Enabling a digital work style that supports the organization’s strategy is critically important to insurers today, and increasingly so as they look to the future. Today’s technologies have the capacity to support a collaborative workforce well into the future – but more importantly, insurers need to make sure they can support tomorrow’s customers. “In enabling digital work styles, insurers need to have an eye on the customer,” concludes Chalmers. “It’s the customer who is increasingly more educated, more situated with technology and whose expectations of service continue to increase because of that technology. We’ve seen ten times more technological advancement in the past ten years than we did over the previous 50. Customers want to engage on the level they’re accustomed to, enabled by the technologies they want to use, and insurers need to empower their workers to keep pace with that.

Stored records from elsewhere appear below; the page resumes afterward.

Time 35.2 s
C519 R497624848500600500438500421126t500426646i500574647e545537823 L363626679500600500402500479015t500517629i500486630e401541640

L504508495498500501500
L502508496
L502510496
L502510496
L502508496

“The millennials who are in high school right now operate in a vastly different environment from what the current insurance company client base looks like, and in the next ten years these millennials are going to be the potential customers that insurers are going to want to land their services with. Thus, insurance companies need to make sure their collaborative workforce is ready to support that next generation of clients, and Microsoft and its partners worldwide are here to help them achieve that.”